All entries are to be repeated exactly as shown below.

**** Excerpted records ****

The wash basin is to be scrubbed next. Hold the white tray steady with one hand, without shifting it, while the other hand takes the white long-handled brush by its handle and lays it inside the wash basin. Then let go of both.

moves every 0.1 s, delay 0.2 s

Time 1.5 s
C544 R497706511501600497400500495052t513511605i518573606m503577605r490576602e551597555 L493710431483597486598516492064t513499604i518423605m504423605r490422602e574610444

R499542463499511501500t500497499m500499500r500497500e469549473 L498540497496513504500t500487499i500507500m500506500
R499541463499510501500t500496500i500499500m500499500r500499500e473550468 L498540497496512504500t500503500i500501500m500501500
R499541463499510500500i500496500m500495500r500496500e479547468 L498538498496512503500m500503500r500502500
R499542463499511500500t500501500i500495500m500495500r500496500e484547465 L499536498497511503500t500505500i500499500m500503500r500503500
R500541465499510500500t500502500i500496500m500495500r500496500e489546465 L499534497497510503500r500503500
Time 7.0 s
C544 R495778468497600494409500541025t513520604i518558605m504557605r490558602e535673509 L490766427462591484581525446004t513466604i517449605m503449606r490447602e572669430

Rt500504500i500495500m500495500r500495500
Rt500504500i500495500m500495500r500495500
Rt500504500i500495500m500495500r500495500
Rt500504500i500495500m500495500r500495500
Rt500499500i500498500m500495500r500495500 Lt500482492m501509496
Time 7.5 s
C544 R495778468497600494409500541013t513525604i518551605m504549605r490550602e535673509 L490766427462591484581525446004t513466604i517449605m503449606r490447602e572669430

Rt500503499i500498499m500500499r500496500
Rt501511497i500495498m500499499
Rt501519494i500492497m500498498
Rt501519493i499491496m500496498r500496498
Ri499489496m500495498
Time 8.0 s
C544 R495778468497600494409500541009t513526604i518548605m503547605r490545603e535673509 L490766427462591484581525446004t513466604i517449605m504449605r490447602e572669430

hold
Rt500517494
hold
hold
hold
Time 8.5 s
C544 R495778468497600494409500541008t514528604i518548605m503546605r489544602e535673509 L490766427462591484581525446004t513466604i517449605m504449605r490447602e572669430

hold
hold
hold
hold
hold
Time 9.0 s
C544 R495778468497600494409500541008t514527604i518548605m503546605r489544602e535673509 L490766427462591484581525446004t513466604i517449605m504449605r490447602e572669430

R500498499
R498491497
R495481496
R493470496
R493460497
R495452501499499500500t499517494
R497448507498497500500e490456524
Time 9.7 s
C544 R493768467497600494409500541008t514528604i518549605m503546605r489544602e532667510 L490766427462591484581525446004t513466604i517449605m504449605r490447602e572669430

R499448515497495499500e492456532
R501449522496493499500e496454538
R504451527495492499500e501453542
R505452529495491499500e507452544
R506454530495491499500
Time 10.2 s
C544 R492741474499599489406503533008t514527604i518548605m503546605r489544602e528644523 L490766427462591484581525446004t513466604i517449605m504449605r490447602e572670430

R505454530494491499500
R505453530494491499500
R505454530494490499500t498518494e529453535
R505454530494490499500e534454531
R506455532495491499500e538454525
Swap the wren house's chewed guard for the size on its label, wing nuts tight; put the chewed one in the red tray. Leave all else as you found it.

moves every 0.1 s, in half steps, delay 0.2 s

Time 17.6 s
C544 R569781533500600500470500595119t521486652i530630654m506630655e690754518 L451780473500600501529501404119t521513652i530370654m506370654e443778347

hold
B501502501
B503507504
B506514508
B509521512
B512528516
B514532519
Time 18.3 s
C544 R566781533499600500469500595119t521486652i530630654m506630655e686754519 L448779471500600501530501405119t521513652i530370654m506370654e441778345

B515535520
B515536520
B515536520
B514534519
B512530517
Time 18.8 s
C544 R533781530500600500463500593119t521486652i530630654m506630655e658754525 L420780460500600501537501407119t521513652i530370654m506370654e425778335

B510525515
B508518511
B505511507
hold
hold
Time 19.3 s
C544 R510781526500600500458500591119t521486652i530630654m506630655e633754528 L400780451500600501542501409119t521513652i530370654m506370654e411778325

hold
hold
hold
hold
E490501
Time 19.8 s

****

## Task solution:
The wash basin is to be scrubbed next. Hold the white tray steady with one hand, without shifting it, while the other hand takes the white long-handled brush by its handle and lays it inside the wash basin. Then let go of both.

moves every 0.1 s, delay 0.2 s

Time 1.5 s
C544 R497706511501600497400500495052t513511605i518573606m503577605r490576602e551597555 L493710431483597486598516492064t513499604i518423605m504423605r490422602e574610444

R499542463499511501500t500497499m500499500r500497500e469549473 L498540497496513504500t500487499i500507500m500506500
R499541463499510501500t500496500i500499500m500499500r500499500e473550468 L498540497496512504500t500503500i500501500m500501500
R499541463499510500500i500496500m500495500r500496500e479547468 L498538498496512503500m500503500r500502500
R499542463499511500500t500501500i500495500m500495500r500496500e484547465 L499536498497511503500t500505500i500499500m500503500r500503500
R500541465499510500500t500502500i500496500m500495500r500496500e489546465 L499534497497510503500r500503500
Time 7.0 s
C544 R495778468497600494409500541025t513520604i518558605m504557605r490558602e535673509 L490766427462591484581525446004t513466604i517449605m503449606r490447602e572669430

Rt500504500i500495500m500495500r500495500
Rt500504500i500495500m500495500r500495500
Rt500504500i500495500m500495500r500495500
Rt500504500i500495500m500495500r500495500
Rt500499500i500498500m500495500r500495500 Lt500482492m501509496
Time 7.5 s
C544 R495778468497600494409500541013t513525604i518551605m504549605r490550602e535673509 L490766427462591484581525446004t513466604i517449605m503449606r490447602e572669430

Rt500503499i500498499m500500499r500496500
Rt501511497i500495498m500499499
Rt501519494i500492497m500498498
Rt501519493i499491496m500496498r500496498
Ri499489496m500495498
Time 8.0 s
C544 R495778468497600494409500541009t513526604i518548605m503547605r490545603e535673509 L490766427462591484581525446004t513466604i517449605m504449605r490447602e572669430

hold
Rt500517494
hold
hold
hold
Time 8.5 s
C544 R495778468497600494409500541008t514528604i518548605m503546605r489544602e535673509 L490766427462591484581525446004t513466604i517449605m504449605r490447602e572669430

hold
hold
hold
hold
hold
Time 9.0 s
C544 R495778468497600494409500541008t514527604i518548605m503546605r489544602e535673509 L490766427462591484581525446004t513466604i517449605m504449605r490447602e572669430

R500498499
R498491497
R495481496
R493470496
R493460497
R495452501499499500500t499517494
R497448507498497500500e490456524
Time 9.7 s
C544 R493768467497600494409500541008t514528604i518549605m503546605r489544602e532667510 L490766427462591484581525446004t513466604i517449605m504449605r490447602e572669430

R499448515497495499500e492456532
R501449522496493499500e496454538
R504451527495492499500e501453542
R505452529495491499500e507452544
R506454530495491499500
Time 10.2 s
C544 R492741474499599489406503533008t514527604i518548605m503546605r489544602e528644523 L490766427462591484581525446004t513466604i517449605m504449605r490447602e572670430

R505454530494491499500
R505453530494491499500
R505454530494490499500t498518494e529453535
R505454530494490499500e534454531
R506455532495491499500e538454525
Swap the wren house's chewed guard for the size on its label, wing nuts tight; put the chewed one in the red tray. Leave all else as you found it.

moves every 0.1 s, in half steps, delay 0.2 s

Time 17.6 s
C544 R569781533500600500470500595119t521486652i530630654m506630655e690754518 L451780473500600501529501404119t521513652i530370654m506370654e443778347

hold
B501502501
B503507504
B506514508
B509521512
B512528516
B514532519
Time 18.3 s
C544 R566781533499600500469500595119t521486652i530630654m506630655e686754519 L448779471500600501530501405119t521513652i530370654m506370654e441778345

B515535520
B515536520
B515536520
B514534519
B512530517
Time 18.8 s
C544 R533781530500600500463500593119t521486652i530630654m506630655e658754525 L420780460500600501537501407119t521513652i530370654m506370654e425778335

B510525515
B508518511
B505511507
hold
hold
Time 19.3 s
C544 R510781526500600500458500591119t521486652i530630654m506630655e633754528 L400780451500600501542501409119t521513652i530370654m506370654e411778325

hold
hold
hold
hold
E490501
Time 19.8 s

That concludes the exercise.